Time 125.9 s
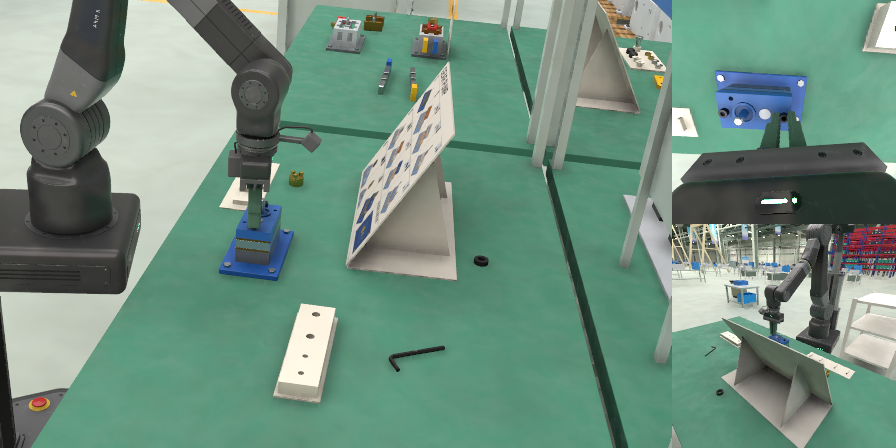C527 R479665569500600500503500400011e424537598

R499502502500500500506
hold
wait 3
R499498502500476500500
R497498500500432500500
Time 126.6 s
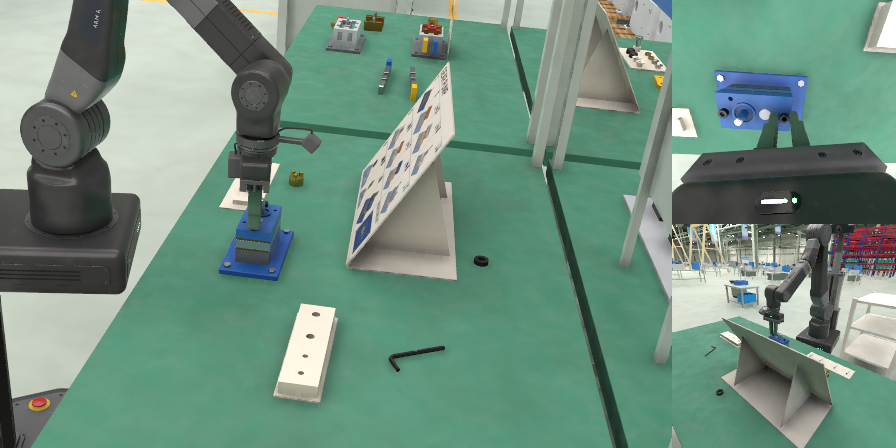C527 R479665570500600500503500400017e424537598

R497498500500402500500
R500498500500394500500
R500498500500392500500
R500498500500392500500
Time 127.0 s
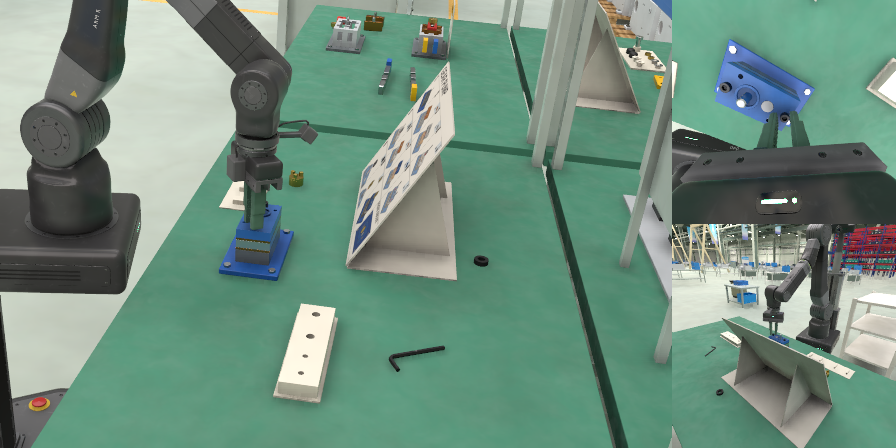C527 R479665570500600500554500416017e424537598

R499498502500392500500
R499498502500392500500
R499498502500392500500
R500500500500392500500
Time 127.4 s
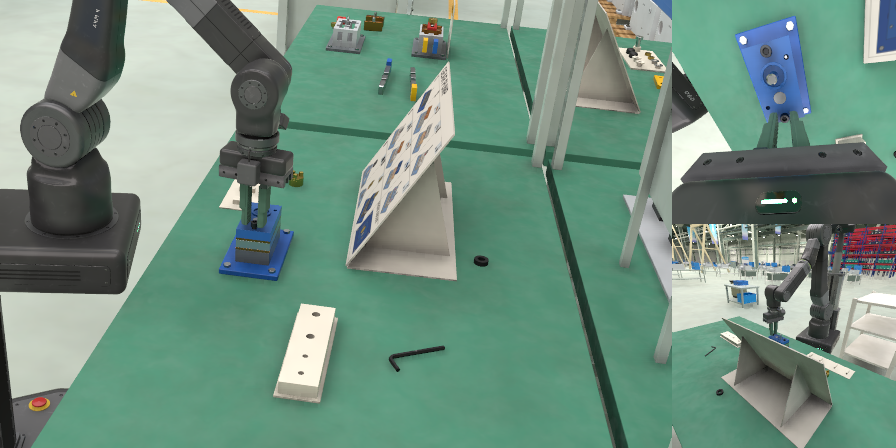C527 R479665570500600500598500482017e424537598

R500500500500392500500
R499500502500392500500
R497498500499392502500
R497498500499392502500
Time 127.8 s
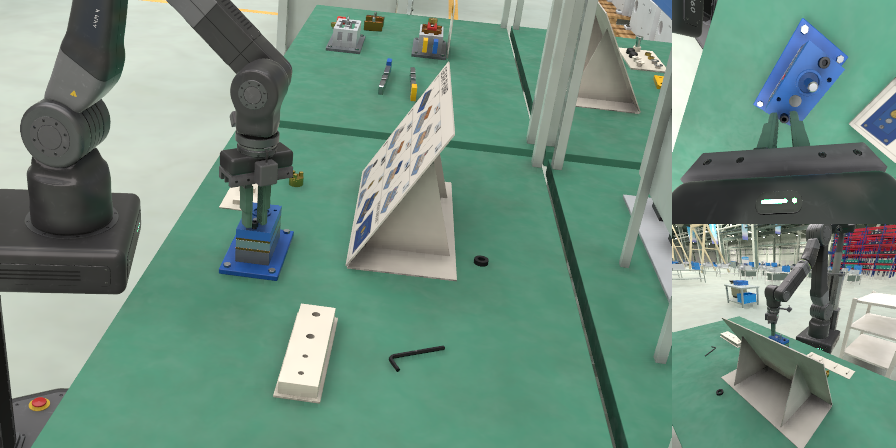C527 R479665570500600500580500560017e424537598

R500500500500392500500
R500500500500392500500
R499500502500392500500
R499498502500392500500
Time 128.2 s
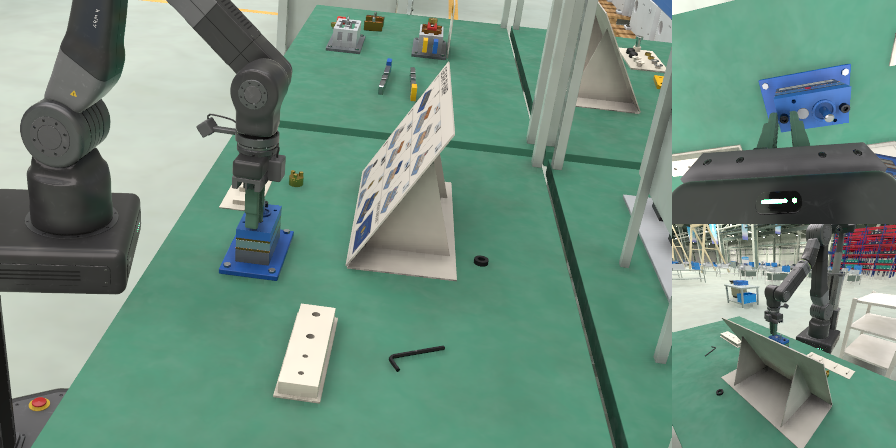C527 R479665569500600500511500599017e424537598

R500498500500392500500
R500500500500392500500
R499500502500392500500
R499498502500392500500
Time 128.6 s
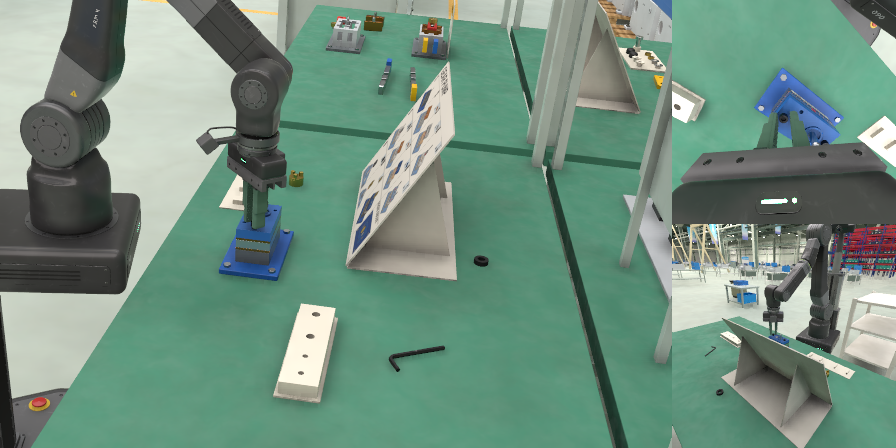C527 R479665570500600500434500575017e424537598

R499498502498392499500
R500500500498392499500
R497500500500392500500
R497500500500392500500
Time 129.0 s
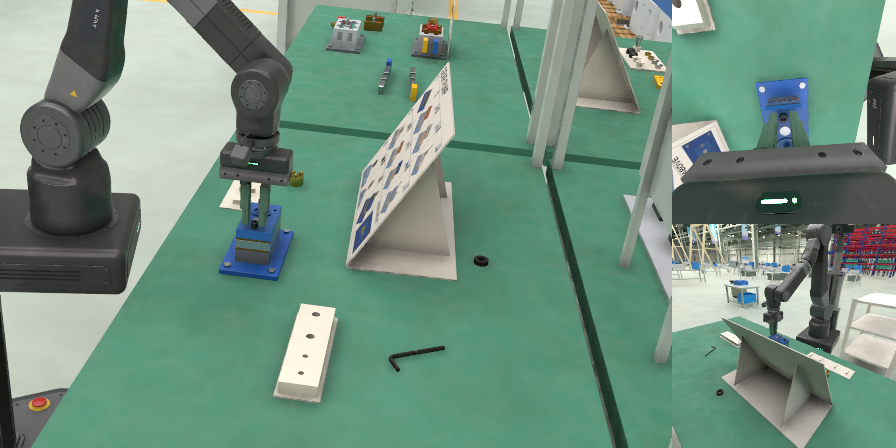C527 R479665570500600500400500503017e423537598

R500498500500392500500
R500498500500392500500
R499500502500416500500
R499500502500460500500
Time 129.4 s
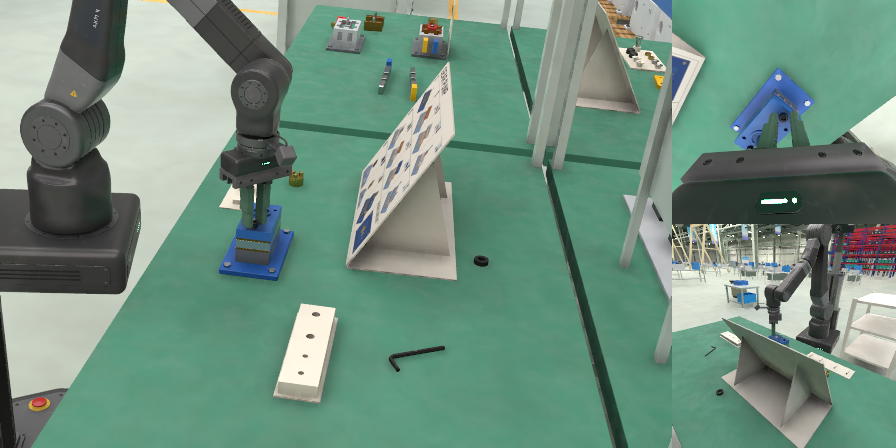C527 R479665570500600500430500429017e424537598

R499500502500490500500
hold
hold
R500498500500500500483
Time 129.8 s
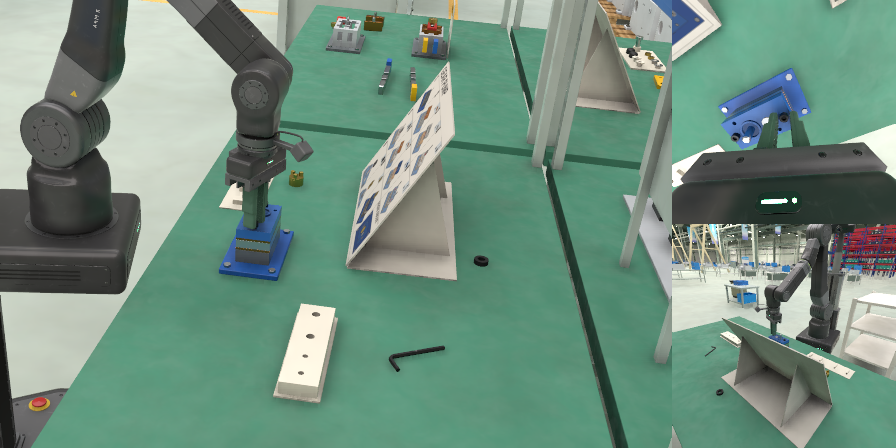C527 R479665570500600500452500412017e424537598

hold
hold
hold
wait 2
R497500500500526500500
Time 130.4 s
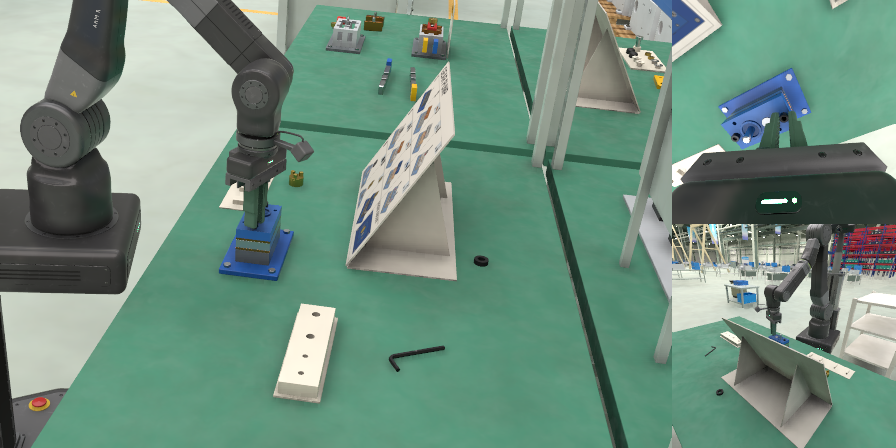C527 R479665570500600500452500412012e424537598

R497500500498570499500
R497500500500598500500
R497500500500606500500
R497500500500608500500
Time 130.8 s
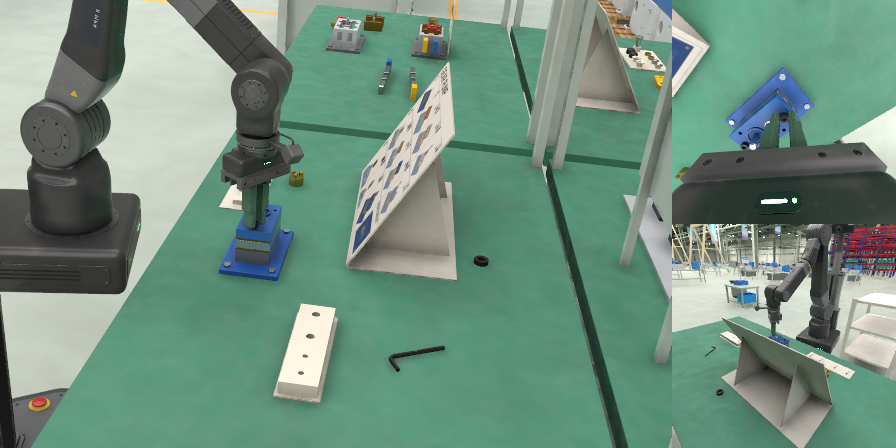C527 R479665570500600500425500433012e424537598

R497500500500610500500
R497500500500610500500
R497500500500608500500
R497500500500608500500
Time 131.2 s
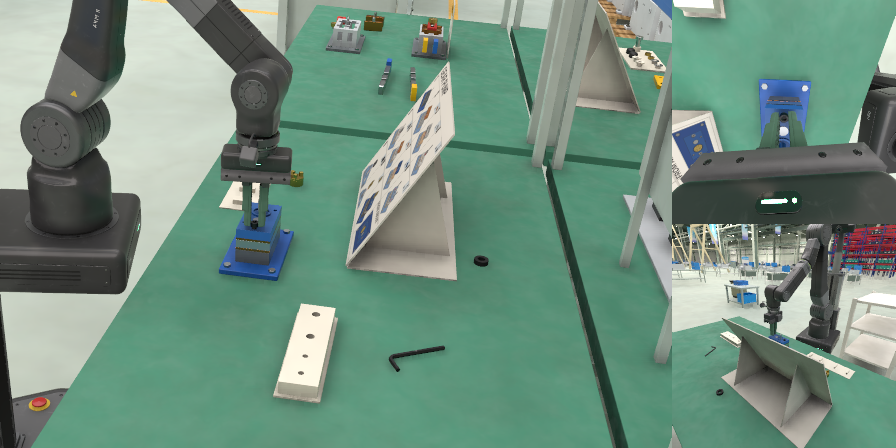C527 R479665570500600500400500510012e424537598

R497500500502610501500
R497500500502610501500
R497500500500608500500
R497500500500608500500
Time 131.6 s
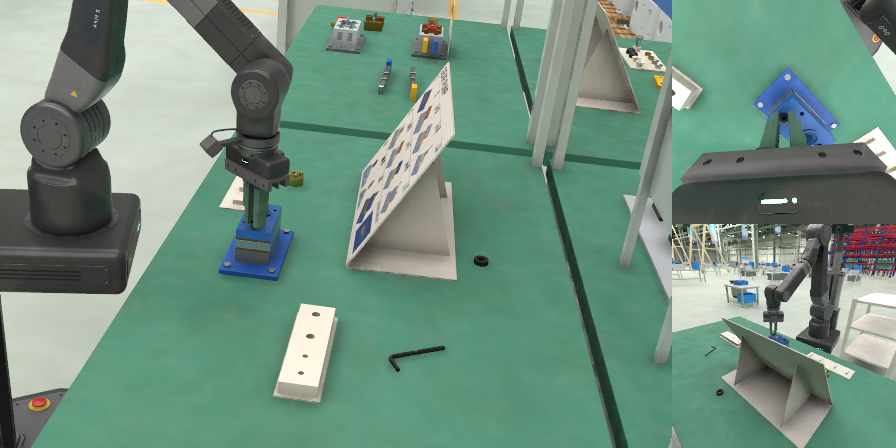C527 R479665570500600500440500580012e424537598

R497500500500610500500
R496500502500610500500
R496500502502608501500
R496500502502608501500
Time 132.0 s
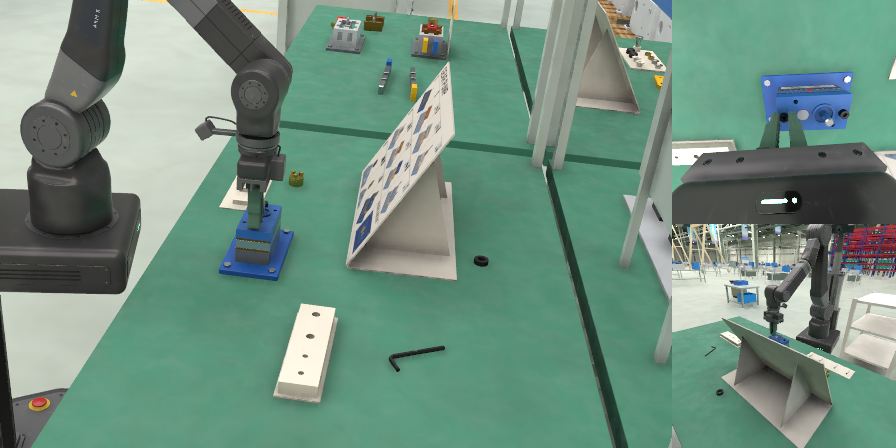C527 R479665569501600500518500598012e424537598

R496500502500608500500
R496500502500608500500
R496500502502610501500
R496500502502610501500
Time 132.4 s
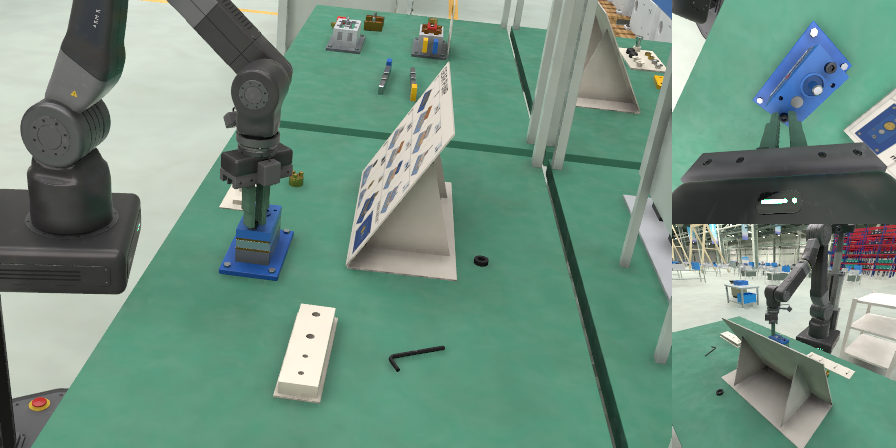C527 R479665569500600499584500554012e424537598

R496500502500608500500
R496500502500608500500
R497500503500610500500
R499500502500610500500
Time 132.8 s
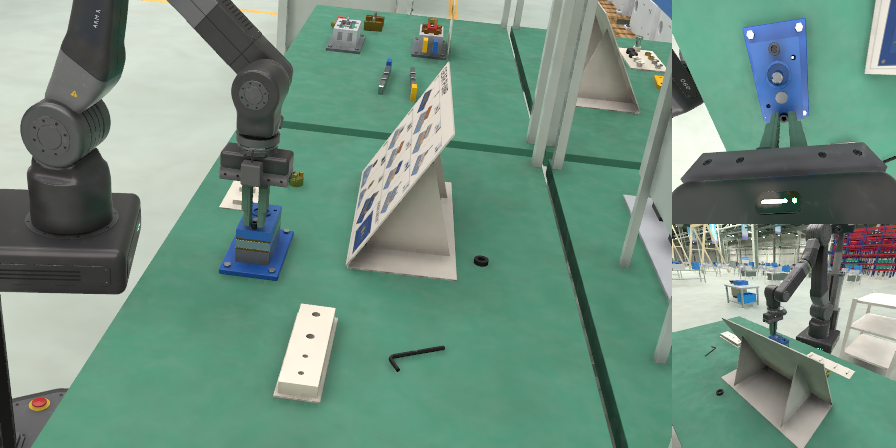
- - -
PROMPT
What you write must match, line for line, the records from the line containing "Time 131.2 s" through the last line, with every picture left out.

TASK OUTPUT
Time 131.2 s
C527 R479665570500600500400500510012e424537598

R497500500502610501500
R497500500502610501500
R497500500500608500500
R497500500500608500500
Time 131.6 s
C527 R479665570500600500440500580012e424537598

R497500500500610500500
R496500502500610500500
R496500502502608501500
R496500502502608501500
Time 132.0 s
C527 R479665569501600500518500598012e424537598

R496500502500608500500
R496500502500608500500
R496500502502610501500
R496500502502610501500
Time 132.4 s
C527 R479665569500600499584500554012e424537598

R496500502500608500500
R496500502500608500500
R497500503500610500500
R499500502500610500500
Time 132.8 s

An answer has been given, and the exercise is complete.